"Oui, on a été abandonnés !" : la famille du docteur Djemoui, généraliste mort du coronavirus, invitée à la cérémonie du 14-Juillet
Ali Djemoui, médecin généraliste de 59 ans, est mort le 2 avril dernier. Sa veuve et ses quatre enfants sont invités aujourd'hui aux cérémonies du 14-Juillet. Ils attendent des excuses du chef de l'État.

"Suite au décès du docteur Djemoui, le cabinet est momentanément fermé. Un remplaçant est en cours de recherche." Une simple affichette scotchée sur la porte d'entrée annonce que le cabinet du docteur Ali Djemoui est fermé depuis son décès. Le médecin généraliste est mort du Covid-19, le 2 avril. Sa femme Hakima continue pourtant de venir régulièrement dans son cabinet, situé dans le quartier populaire du Bois-l'Abbé à Champigny-sur-Marne. "C'est tellement chargé d'émotion, ça me fait un peu de mal de venir ici. Mais après tout, c'était son lieu de travail et je me sens bien."
Quatre mois après son décès, Hakima, toute de noir vêtue, n'arrive toujours pas à réaliser. Ali, son mari, médecin généraliste de 59 ans, a été emporté par le coronavirus le 2 avril dernier après seulement quelques jours d'hospitalisation. Son cabinet n'a jamais fermé ses portes pendant la pandémie, accueillant tous les malades, malgré les risques et l'absence de protection. "Vous vous rendez compte le choc, le traumatisme ! Vous vous rendez compte : un médecin généraliste !" Hakima et ses quatre enfants sont invités aux cérémonies du 14-Juillet, en hommage aux soignants.

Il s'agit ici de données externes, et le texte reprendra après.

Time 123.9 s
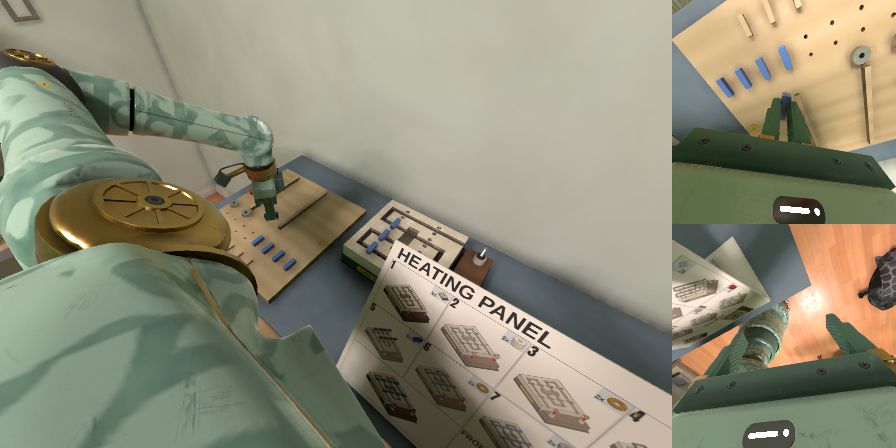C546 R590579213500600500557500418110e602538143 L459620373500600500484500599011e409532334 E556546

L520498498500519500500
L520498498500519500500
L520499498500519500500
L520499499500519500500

Mon mari avait un masque qu'il portait pendant une semaine. Vous vous rendez compte un médecin généraliste qui porte le même masque... une semaine !
Hakima, veuve du docteur Djemouià franceinfo
Comme de très nombreux médecins généralistes, Ali Djemoui n'avait quasiment rien pour se protéger du virus. "Il m'a toujours dit : 'Nous sommes réquisitionnés, M. Macron a dit qu'on était en guerre, il faut ouvrir', se souvient Hakima. Mais il fallait voir : de 12 patients le matin on est passé à 33 patients, c'était de l'endurance, un marathon", déplore-t-elle.
"On a été abandonnés"
De quelles protections disposait son mari pour recevoir ses patients ? "Rien. Mon mari avait un masque qu'il portait pendant une semaine. Et quand on a pu avoir des masques par notre pharmacien de quartier, on avait 18 masques par semaine. Mon mari en gardait bien sûr quatre, mais quand il allait faire des visites à domicile, il les donnait." Également assistante médicale de son cabinet pendant 17 ans, Hakima se rappelle du défilé permanent des malades : "On les appelait, je faisais une liste, tel nom, tel nom... et j'allais les chercher un par un."
C'était la guerre sanitaire ! Il faut bien comprendre qu'il y avait trop de monde. Pas qu'en salle d'attente, dans le couloir, en bas...
Hakima, veuve du docteur Djemouià franceinfo
Hakima a le sentiment que l'État a laissé les médecins généralistes se débrouiller seuls. "Oui, on a été abandonnés, s'emporte-elle. Quand j'entends M. Véran dire : 'Non les médecins libéraux n'avaient pas besoin de masques'... il rigole ? Il faut voir les gens qui étaient sur le terrain. Moi, j'étais sur le terrain. Moi, je peux lui dire : on manquait de masques."
L'aînée du Dr Djemoui, Farah, étudiante infirmière de 20 ans, attend beaucoup de cette entrevue avec Emmanuel Macron. "C'est douloureux, c'est par périodes, confie-t-elle. Il y a des moments où je ne vais pas trop y penser et ça va aller, d'autres où je vais voir des photos, ça va être plus difficile." Sa fille attend-elle une réparation de l'Etat, des excuses ? "Des excuses, oui. Une réparation, je ne sais pas, parce que ça ne pourra pas ramener mon père."
Comment Farah voit-t-elle son père aujourd'hui ? "Comme un héros. Voilà." Impossible d'aller plus loin, ses yeux sont plein de larmes. Sa mère espère que le chef de l'État les entendra. "Mon témoignage en tant que veuve, ça peut lui servir d'expérience pour ne jamais refaire ça. Parce que vous savez, les erreurs, ils faut les accepter." Pour que ce décès serve, comme une leçon à retenir.